A number of blood-clotting factors provide further examples of human products made by using recombinant DNA technology. The clotting process of your blood involves a cascade of events involving different factors. Each factor is encoded by a separate gene. The hemophilia in Queen Victoria’s family is due to a dysfunctional gene located on the X chromosome. There is a second gene on the X chromosome that encodes another clotting factor, and there is a third gene, not on the X chromosome, that encodes yet another clotting factor. These factors are now available for hemophiliac patients via recombinant DNA technology as injectable solutions. Before the advent of recombinant technology, hemophilia patients relied upon plasma from donated blood. Factors from donated blood have the potential of containing dangerous viruses such as HIV or hepatitis. In fact until clotting factors were available via the recombinant DNA technology, 90 percent of adult hemophilia patients were infected with either HIV or hepatitis C.
Finally, other types of cells in addition to bacteria can be used to produce recombinant human proteins of medical importance. Yeast cells, normally used to make bread, beer, or wine, do express human proteins when properly engineered with recombinant human genes. Mammalian cells, including human cells, grown in a culture medium are also used to make recombinant human protein.
The scientists who discovered key tools for recombinant DNA technology, such as restriction enzymes and plasmids, did not know that their work would lead to such important practical applications. This is a beautiful example of the power of science: most of the time, basic discoveries are made without any particular practical goal in mind. However, some basic discoveries can be put to practical use in a very short period of time with important results, in particular for the field of human medicine.

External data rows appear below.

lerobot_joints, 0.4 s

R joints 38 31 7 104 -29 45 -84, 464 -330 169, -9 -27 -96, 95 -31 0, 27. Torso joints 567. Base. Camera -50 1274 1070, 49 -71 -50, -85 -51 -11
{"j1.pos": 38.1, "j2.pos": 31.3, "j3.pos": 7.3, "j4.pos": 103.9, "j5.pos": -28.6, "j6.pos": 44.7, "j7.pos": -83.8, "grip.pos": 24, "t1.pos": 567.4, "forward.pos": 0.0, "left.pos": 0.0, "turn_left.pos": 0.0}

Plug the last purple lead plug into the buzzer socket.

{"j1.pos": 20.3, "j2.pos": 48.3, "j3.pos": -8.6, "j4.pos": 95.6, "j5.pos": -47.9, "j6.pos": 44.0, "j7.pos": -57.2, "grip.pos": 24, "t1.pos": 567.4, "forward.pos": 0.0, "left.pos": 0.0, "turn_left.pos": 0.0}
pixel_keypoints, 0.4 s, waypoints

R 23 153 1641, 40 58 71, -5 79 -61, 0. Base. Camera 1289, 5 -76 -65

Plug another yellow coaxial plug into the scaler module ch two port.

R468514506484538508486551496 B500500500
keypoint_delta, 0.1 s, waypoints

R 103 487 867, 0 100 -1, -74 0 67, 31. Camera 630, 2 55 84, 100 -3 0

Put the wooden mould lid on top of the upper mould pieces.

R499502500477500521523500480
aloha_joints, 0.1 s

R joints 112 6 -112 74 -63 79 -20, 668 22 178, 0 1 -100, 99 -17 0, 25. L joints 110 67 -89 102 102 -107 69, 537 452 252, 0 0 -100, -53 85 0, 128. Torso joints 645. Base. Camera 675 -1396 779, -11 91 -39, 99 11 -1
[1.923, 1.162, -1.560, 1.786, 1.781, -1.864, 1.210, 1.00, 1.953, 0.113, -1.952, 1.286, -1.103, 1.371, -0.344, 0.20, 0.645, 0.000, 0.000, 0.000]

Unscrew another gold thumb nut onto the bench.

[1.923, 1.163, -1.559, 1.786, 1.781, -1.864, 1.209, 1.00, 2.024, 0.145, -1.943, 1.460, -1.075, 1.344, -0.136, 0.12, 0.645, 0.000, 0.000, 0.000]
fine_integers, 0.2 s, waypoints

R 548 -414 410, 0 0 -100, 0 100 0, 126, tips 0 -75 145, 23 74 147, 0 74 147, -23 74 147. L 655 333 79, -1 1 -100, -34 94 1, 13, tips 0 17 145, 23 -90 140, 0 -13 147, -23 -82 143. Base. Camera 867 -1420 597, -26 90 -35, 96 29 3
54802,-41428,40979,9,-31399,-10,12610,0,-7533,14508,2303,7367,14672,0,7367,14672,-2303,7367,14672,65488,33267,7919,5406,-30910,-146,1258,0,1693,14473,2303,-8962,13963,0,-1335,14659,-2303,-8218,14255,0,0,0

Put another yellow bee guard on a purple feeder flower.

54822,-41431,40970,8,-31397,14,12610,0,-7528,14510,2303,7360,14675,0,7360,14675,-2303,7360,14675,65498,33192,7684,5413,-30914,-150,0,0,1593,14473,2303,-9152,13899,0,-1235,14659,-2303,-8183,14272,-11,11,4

We have seen that the recombinant DNA technology now makes available significant amounts of many human proteins that were not available before the development of gene cloning. Gene cloning requires the use of restriction enzymes and plasmid vectors. Restriction enzymes cut DNA pieces at specific palindromic sequences leaving short, single-stranded, complementary or “sticky” ends. Plasmid vectors are small circular pieces of DNA found in bacteria that can be used to shuttle DNA pieces into bacteria. Genes to be put into bacteria must have appropriate promoters and terminators so that the bacterial cells that are transformed by the recombinant DNA can make many copies of the gene and the protein that it encodes.